American dairy producers are part of the global marketplace, whether or not they sell a single pound of product overseas. Their industry has yet to make long-term, strategic commitments to exporting products, doing so holds emerging opportunities.

Jay Waldvogel is the senior vice president of strategy and international development for Dairy Farmers of America, Kansas City. From his point of view with the largest milk marketing cooperative in America, he said the U.S. dairy industry needs to reposition itself. He made his comments during the annual business conference of the Professional Dairy Producers of Wisconsin held March 16-17 at the Alliant Energy Center, Madison, Wis.

“Your milk price is directly impacted by what happens out there,” he said, pointing to a world map on the screen.

Waldvogel said that American dairy producers have evolved in their understanding of overseas marketing. They initially relied on American consumers to purchase what was produced. Then the industry began exporting as a way to get rid of excess production onto the world market. As the industry evolved, it started to sell, but again mostly when it had excess product.

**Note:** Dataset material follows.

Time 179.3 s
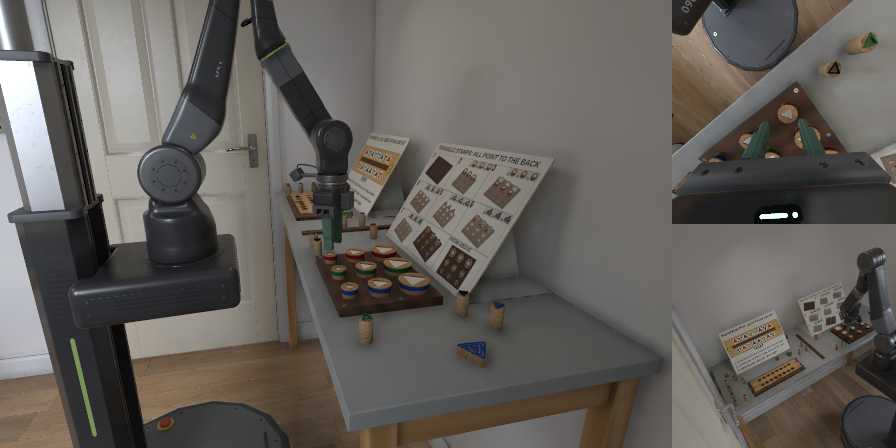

“Dairy cases around the world are much more interesting than they are in the U.S.,” he noted. To be part of those cases, U.S. processors need to deliver products and milk components that meet customer specifications. “Our perception of what is best is not what they think is best. What we want isn’t what they ncessarily want,” Waldvogel added.

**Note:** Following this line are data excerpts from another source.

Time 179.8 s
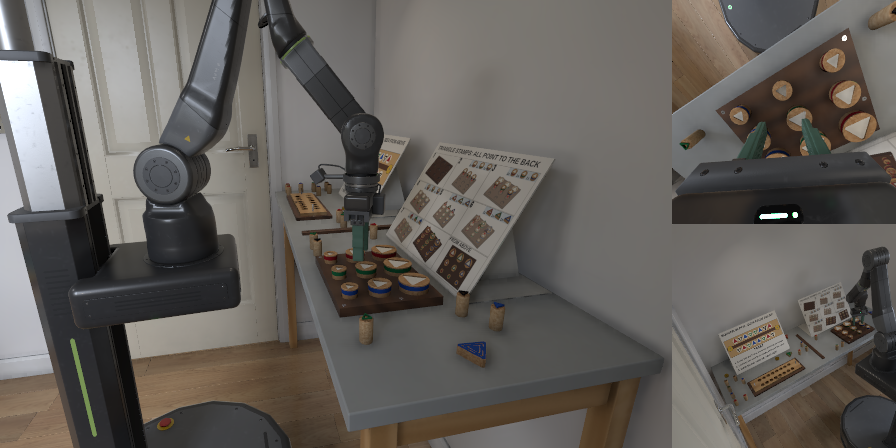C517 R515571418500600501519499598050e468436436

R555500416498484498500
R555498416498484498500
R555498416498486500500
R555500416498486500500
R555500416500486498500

The U.S. dairy industry has had some success in the export business, selling non-fat dry milk, whey (the nutrients remaining after milk is made into cheese) and some cheeses. However, jumping in and out makes U.S. sellers unreliable sources for many foreign customers, Waldvogel noted.

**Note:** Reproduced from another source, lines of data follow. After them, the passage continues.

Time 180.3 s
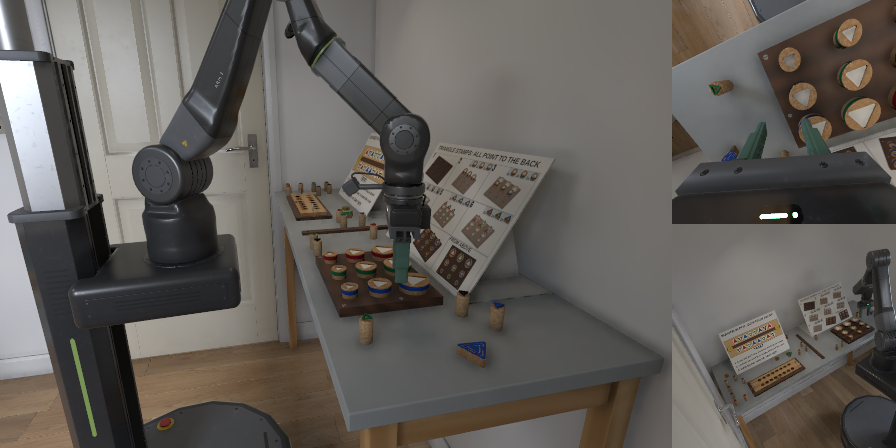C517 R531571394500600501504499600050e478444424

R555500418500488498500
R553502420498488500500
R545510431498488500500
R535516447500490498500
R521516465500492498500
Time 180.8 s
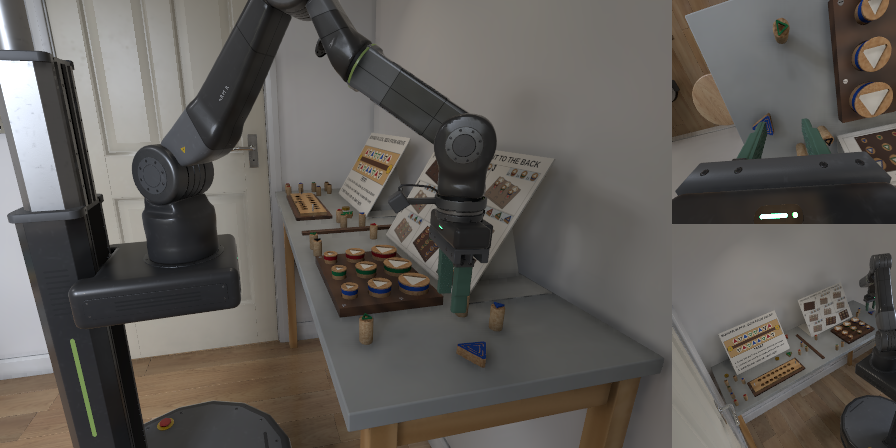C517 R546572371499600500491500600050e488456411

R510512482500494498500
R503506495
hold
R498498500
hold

On the other hand, he said there are global opportunities for the U.S. dairy industry as more people around the world have more money in more places. He pointed directly at China and India as examples of where the U.S. dairy industry could be looking – if it produced the right products.

“When people have more money, they buy more calories, more nutrition,” he noted, adding that he believes foreign consumers are making enough money to afford U.S. dairy products at a price American farmers need.

A look at dairying in other countries doesn’t hold the potential that American producers could capture. Waldvogel noted that countries such as New Zealand, Australia and Europe have some contrains; and Argentina, Brazil and the Ukraine don’t have a dairying tradition or expertise to ratchet up production with short notice. That leaves American dairy farmers and their generations-old message of a wholesome, nutrition, safe product.

“Safety is an issue,” Waldvogel said, pointing to last year’s melamine contamination in Chinese products. “And if you don’t believe that the product you’re producing is the best, most nutritious product out there, then how do you expect consumers to believe it?”

The industry has to move from its previous positions “to be consistent marketers in global markets,” he said.

Repositioning the U.S. won’t be without its challenges, including investments in new processing and products, Waldvogel acknowledged. However, he said the industry has the next several years to make changes happen, if it’s willing to make the long-term commitment.